Futebolistas do Vasco da Gama e Vila Nova investigados por tráfico de droga e armas no Brasil

A polícia brasileira realizou buscas a jogadores e empresários de futebol suspeitos de ligações a uma rede de tráfico de droga, armas e branqueamento de capitais.

Futebolistas do Vasco da Gama e Vila Nova investigados por tráfico de droga e armas no Brasil

Operação policial visa jogadores de futebol com alegadas ligações a rede criminosa interestadual

A polícia brasileira desencadeou esta segunda-feira uma operação contra jogadores e empresários de futebol suspeitos de ligações a uma organização criminosa dedicada ao tráfico de droga e armas e ao branqueamento de capitais, com atividade em vários estados do país. O Observador, com base em informação do G1, reporta que a ação mobilizou cerca de 100 agentes, 40 viaturas e dois helicópteros, com um total de 15 buscas domiciliárias e quatro mandados de detenção preventiva cumpridos nos estados do Espírito Santo, Goiás, Rio de Janeiro e no Distrito Federal.

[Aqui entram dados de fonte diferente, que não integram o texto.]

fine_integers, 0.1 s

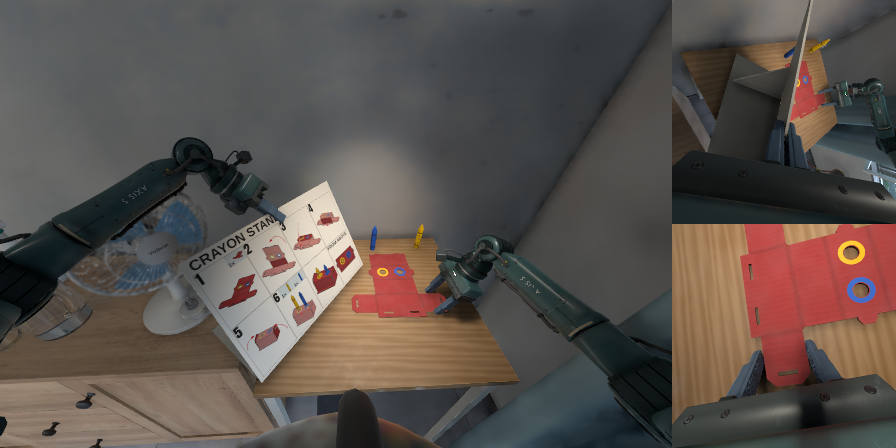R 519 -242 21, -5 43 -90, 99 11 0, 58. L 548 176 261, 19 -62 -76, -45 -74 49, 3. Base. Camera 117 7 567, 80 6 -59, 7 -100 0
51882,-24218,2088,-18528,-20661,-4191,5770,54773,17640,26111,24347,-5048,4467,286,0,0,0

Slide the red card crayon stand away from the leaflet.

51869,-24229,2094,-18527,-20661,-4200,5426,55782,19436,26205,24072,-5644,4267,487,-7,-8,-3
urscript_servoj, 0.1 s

Entre os principais alvos está David Corrêa da Fonseca, conhecido como DVD, avançado de 30 anos do Vasco da Gama e um dos jogadores em destaque do clube desde 2024. As autoridades efetuaram buscas na sua residência, na Barra da Tijuca, no Rio de Janeiro, apreendendo telemóveis e documentos, e estenderam a operação às instalações de treino do clube. O jogador deslocou-se ao centro de treinos no seu próprio automóvel — com matrícula iniciada em "DVD" — para acompanhar as diligências. À saída, optou por não prestar declarações. Em comunicado, o Vasco da Gama afirmou estar a colaborar com as autoridades e a aguardar o desfecho das investigações.

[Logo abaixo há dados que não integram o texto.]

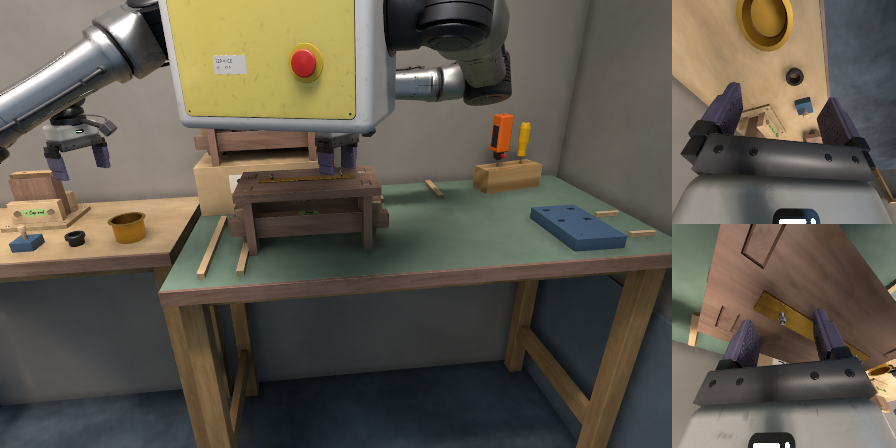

Hayner, lateral-direito do Vila Nova de Goiás, foi igualmente visado. As autoridades realizaram buscas na habitação do jogador e nas instalações do clube. O Vila Nova informou que Hayner negou qualquer envolvimento, atribuindo as suspeitas a "uma amizade de infância com um dos homens investigados por tráfico de droga", proveniente da mesma comunidade onde o futebolista cresceu, no Espírito Santo.

Renyer Oliveira, formado no Santos e atualmente ao serviço do Azuriz, no Paraná, foi intercetado durante a operação por alegado incumprimento de uma ordem judicial. O clube esclareceu, porém, que Renyer não está relacionado com os factos investigados e que continua a treinar normalmente.

"A operação integra uma atuação conjunta entre as Polícias Civis dos estados para o cumprimento de medidas judiciais e o enfrentamento de organizações criminosas que atuam de forma interestadual", declarou a Polícia Civil do Rio de Janeiro, citada pelo G1.

A investigação é conduzida pela Polícia Civil do Espírito Santo. Segundo a imprensa brasileira, outros atletas profissionais e empresários poderão também estar envolvidos no grupo criminoso.